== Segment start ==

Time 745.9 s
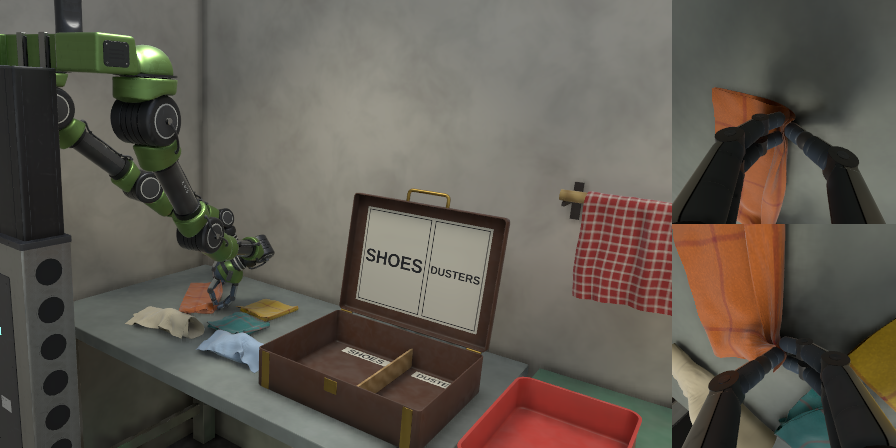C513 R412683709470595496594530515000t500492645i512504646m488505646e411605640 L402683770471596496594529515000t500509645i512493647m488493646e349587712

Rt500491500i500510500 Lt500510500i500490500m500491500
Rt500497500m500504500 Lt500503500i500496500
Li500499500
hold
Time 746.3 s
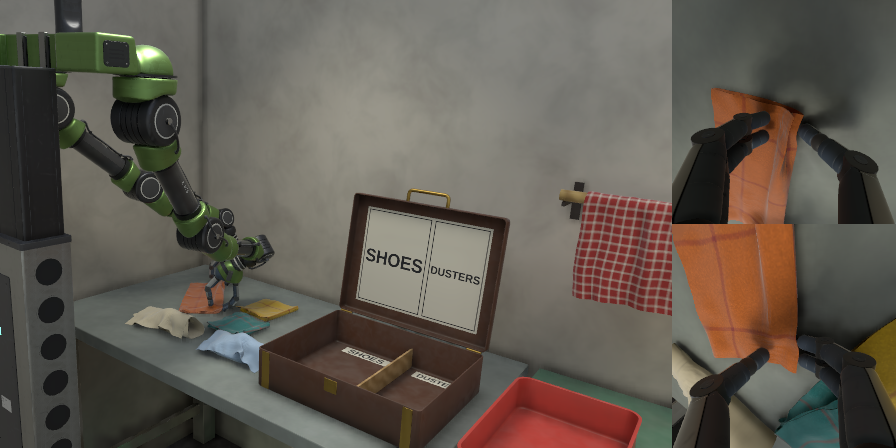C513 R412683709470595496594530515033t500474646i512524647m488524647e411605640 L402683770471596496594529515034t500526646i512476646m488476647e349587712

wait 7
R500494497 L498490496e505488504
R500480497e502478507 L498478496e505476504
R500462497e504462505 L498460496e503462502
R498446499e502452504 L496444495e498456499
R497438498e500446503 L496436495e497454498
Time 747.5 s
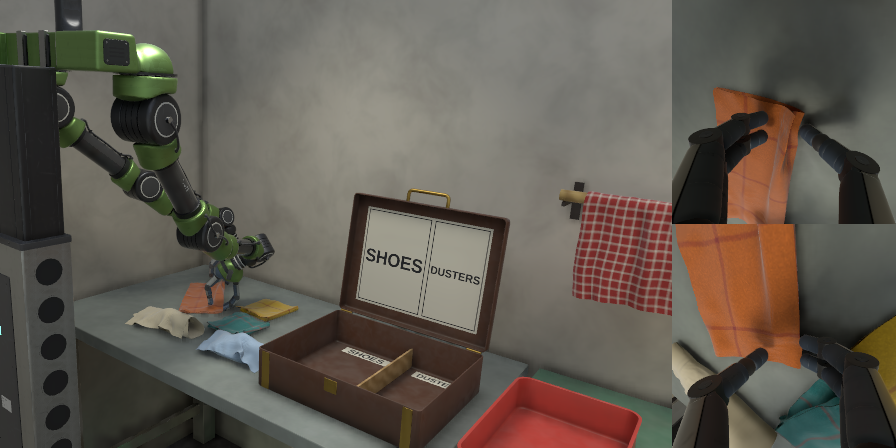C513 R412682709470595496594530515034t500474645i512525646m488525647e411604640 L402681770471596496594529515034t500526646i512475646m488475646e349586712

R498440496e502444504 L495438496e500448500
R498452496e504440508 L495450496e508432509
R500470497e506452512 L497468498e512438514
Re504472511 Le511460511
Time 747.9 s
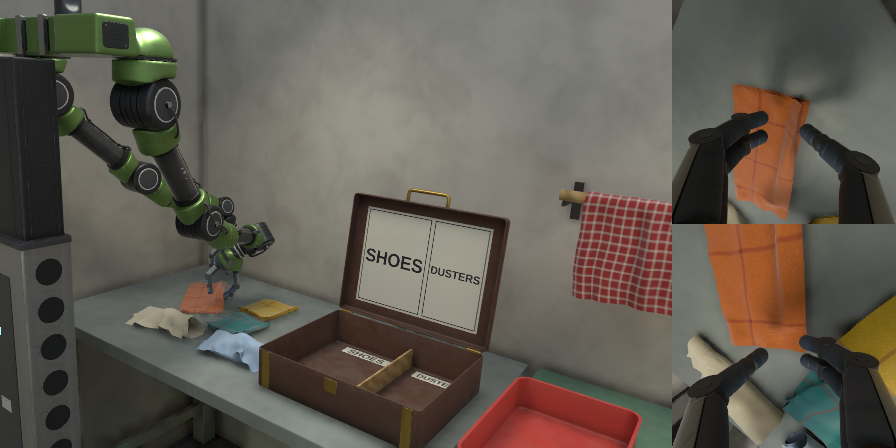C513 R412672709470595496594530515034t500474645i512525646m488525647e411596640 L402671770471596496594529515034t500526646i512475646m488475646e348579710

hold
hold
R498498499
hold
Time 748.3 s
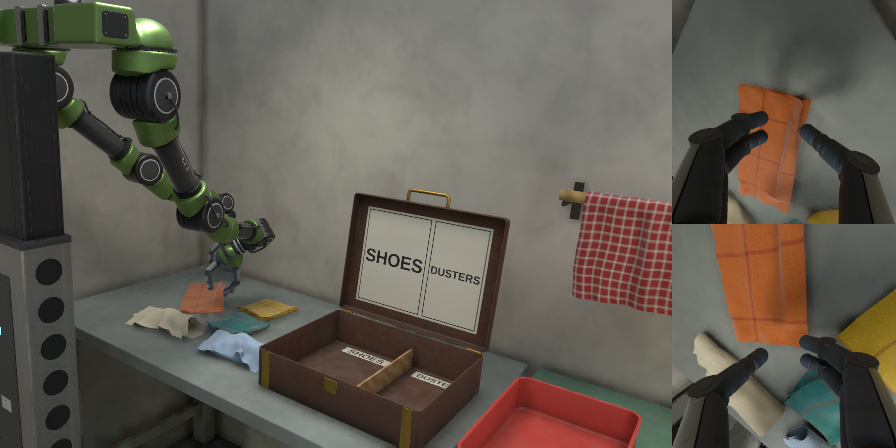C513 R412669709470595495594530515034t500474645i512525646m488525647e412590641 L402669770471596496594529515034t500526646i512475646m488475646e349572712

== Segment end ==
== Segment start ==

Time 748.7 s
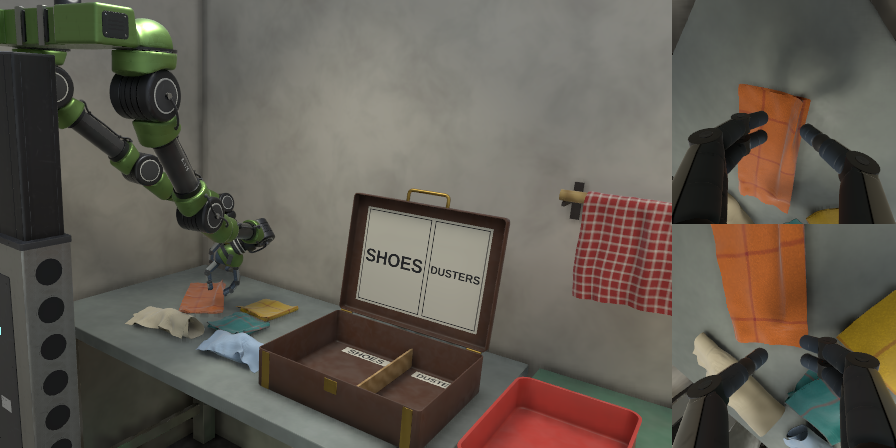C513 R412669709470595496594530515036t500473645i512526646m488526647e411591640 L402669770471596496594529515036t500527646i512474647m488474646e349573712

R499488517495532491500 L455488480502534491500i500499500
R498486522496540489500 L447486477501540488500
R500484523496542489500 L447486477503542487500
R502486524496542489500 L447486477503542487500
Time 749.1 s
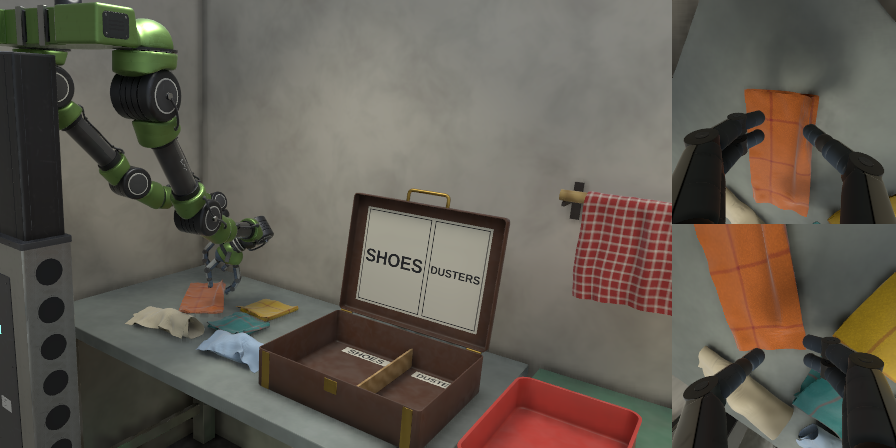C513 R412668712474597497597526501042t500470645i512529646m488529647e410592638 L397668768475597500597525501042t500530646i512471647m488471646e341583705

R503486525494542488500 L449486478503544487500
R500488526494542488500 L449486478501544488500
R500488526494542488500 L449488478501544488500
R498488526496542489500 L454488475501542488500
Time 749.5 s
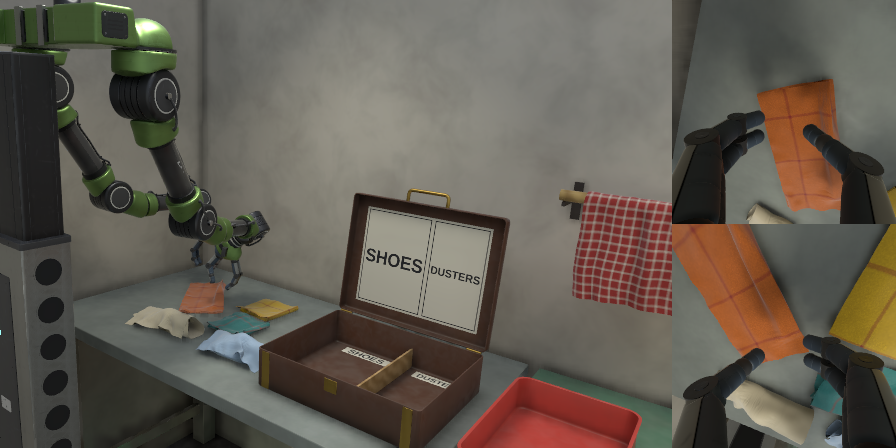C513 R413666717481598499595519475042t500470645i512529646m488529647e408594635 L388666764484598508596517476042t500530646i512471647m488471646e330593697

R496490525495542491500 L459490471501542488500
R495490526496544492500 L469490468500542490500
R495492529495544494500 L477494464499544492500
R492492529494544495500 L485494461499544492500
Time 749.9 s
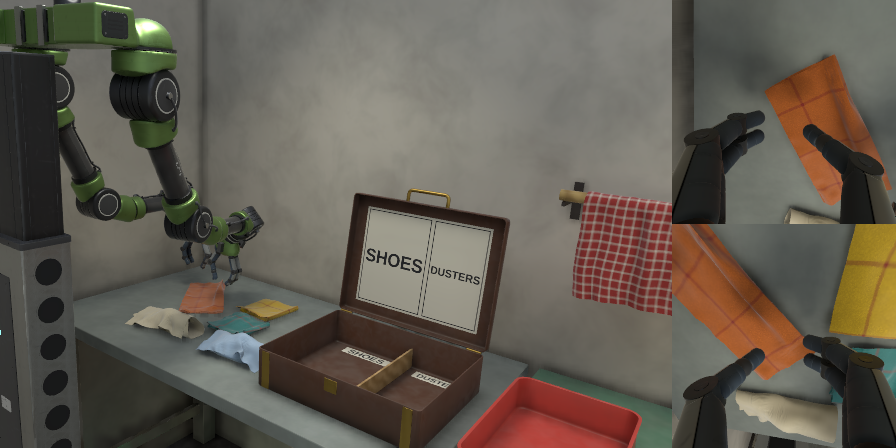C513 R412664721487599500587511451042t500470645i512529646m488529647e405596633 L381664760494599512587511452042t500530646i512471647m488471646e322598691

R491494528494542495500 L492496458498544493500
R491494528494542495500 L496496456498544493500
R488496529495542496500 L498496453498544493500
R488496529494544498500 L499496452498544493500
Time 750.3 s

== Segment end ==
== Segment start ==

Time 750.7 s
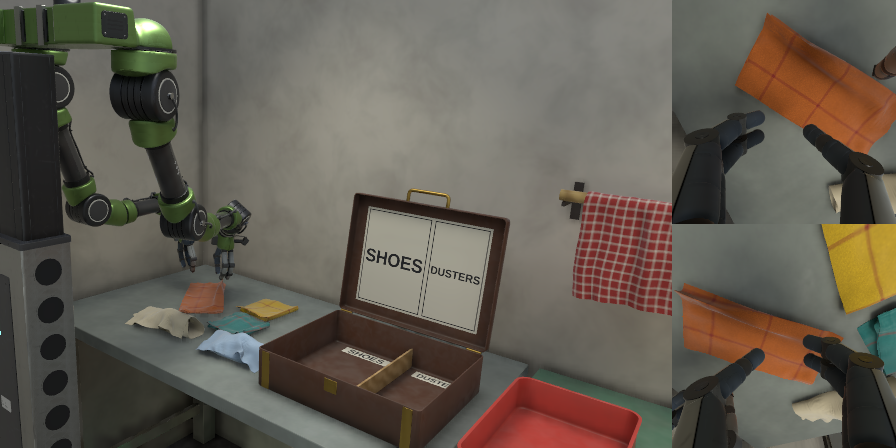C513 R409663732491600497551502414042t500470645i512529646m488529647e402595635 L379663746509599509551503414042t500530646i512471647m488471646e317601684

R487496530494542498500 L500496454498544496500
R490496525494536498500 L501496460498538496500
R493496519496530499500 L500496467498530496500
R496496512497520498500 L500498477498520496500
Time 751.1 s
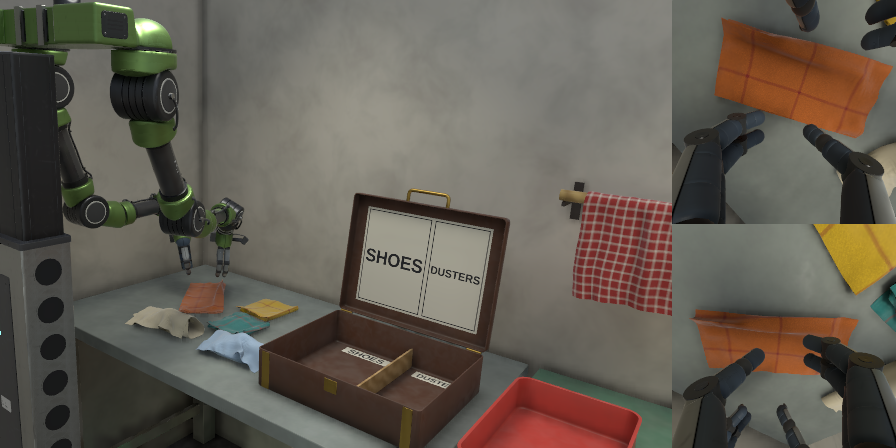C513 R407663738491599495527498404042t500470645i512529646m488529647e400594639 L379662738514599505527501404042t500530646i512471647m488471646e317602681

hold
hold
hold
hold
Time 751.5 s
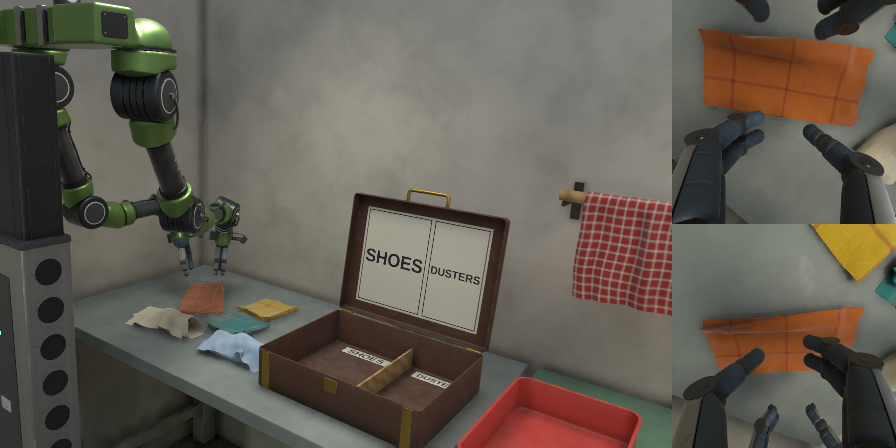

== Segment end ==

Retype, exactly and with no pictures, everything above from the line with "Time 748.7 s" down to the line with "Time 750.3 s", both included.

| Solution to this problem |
Time 748.7 s
C513 R412669709470595496594530515036t500473645i512526646m488526647e411591640 L402669770471596496594529515036t500527646i512474647m488474646e349573712

R499488517495532491500 L455488480502534491500i500499500
R498486522496540489500 L447486477501540488500
R500484523496542489500 L447486477503542487500
R502486524496542489500 L447486477503542487500
Time 749.1 s
C513 R412668712474597497597526501042t500470645i512529646m488529647e410592638 L397668768475597500597525501042t500530646i512471647m488471646e341583705

R503486525494542488500 L449486478503544487500
R500488526494542488500 L449486478501544488500
R500488526494542488500 L449488478501544488500
R498488526496542489500 L454488475501542488500
Time 749.5 s
C513 R413666717481598499595519475042t500470645i512529646m488529647e408594635 L388666764484598508596517476042t500530646i512471647m488471646e330593697

R496490525495542491500 L459490471501542488500
R495490526496544492500 L469490468500542490500
R495492529495544494500 L477494464499544492500
R492492529494544495500 L485494461499544492500
Time 749.9 s
C513 R412664721487599500587511451042t500470645i512529646m488529647e405596633 L381664760494599512587511452042t500530646i512471647m488471646e322598691

R491494528494542495500 L492496458498544493500
R491494528494542495500 L496496456498544493500
R488496529495542496500 L498496453498544493500
R488496529494544498500 L499496452498544493500
Time 750.3 s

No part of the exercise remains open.